Mechanics at TPC Potomac, which receives its primary maintenance equipment via a lease, attempt to refurbish at least one piece of auxiliary equipment before the new golf season begins. Mechanics improved a 10-year-old fairway topdresser last year. “We stripped it all back, sandblasted it and repainted it,” Britton says. “We then repainted it and put on new melts and spinners. We made it like new.”
Reinhardt pairs his full-time mechanic with students during weather delays in an effort to keep the Georgia Southern Golf Course’s equipment from instantly aging. “It’s a one-year-old fleet,” he says. “We don’t want it to look 20 years old.”
8. Study time
Britton is completing materials required to become a Certified Golf Course Superintendent this winter. “For guys in the Northeast and East Coast, this time of year is a great opportunity,” Britton says. “It’s a lot of work. If you have a family, I don’t think you could ever get it all done during the golfing season.”

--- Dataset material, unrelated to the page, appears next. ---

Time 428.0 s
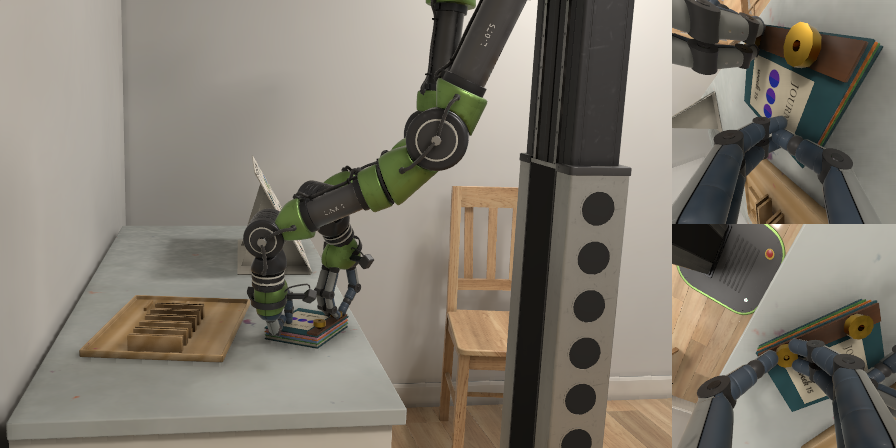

Freitag uses winter to perform safety training with employees and complete administrative tasks such as ordering uniforms and devising staffing plans. “You have things that accumulate throughout the year that aren’t the biggest priority, but you need to get them done,” he says. “You make a list of those things and start attacking them when you have the time. We make sure we can be prepared as best we can be for March so as much as possible is done when the course opens.”

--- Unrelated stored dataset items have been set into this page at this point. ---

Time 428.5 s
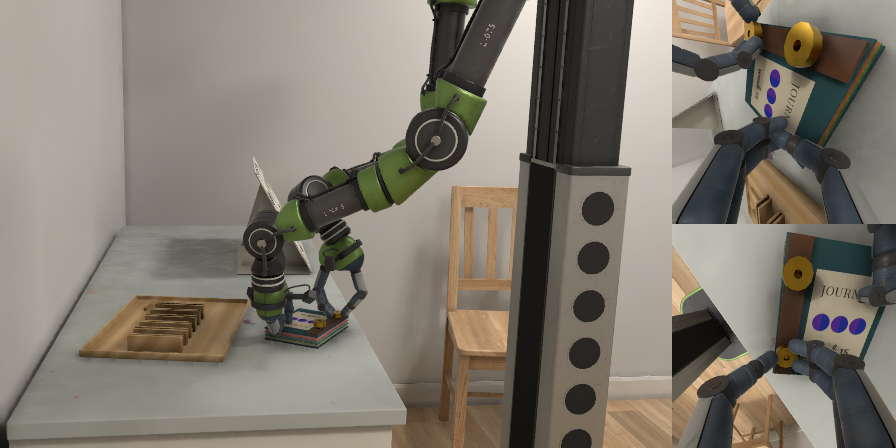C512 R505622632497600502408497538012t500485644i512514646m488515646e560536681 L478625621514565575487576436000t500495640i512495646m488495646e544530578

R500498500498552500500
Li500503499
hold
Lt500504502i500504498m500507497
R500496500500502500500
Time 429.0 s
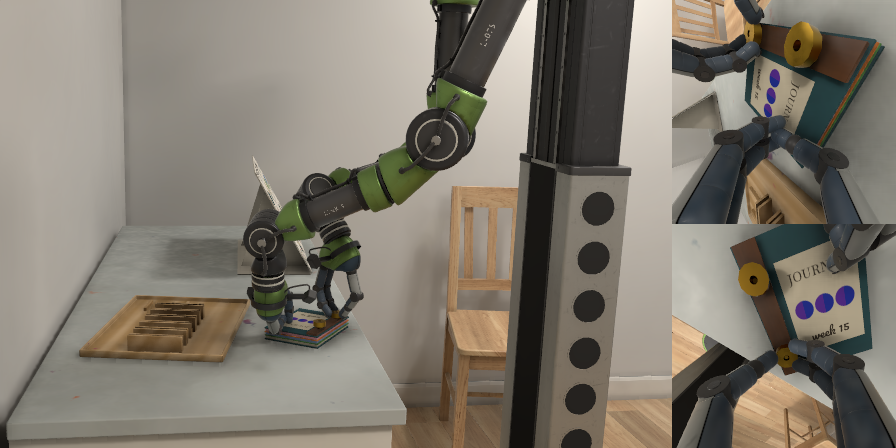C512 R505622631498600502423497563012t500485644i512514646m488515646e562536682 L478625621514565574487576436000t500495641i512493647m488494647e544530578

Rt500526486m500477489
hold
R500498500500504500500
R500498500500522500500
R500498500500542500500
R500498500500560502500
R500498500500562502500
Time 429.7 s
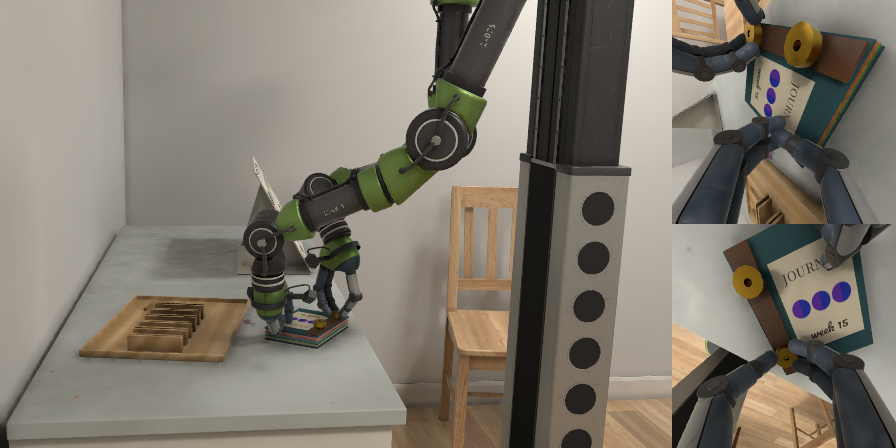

Ruiz reviews standard operating procedures for the upcoming season. The reviews are designed to solidify maintenance tactics such as mowing patterns and input levels by the time a full crew arrives in the spring.
9. Fresh it up
The interior of the shop, the mechanics bay, locker rooms and administrative areas are among the areas of TPC Potomac’s maintenance facility that receive a fresh coat of paint each winter. Freitag uses the winter to clean the interior of Pronghorn’s pump station. Ruiz says deep cleaning equipment and organizing the shop are among his first poor-weather projects.
10. Move them forward
Winter might be the right time to add forward tees on your course without disturbing play. “There’s a push to get family tees out there,” Stromme says. “We will build some tee boxes farther up so it’s not just a set of tee markers in the fairway. It actually gives people a real opportunity to play in a tee box even though they are playing a shorter course.”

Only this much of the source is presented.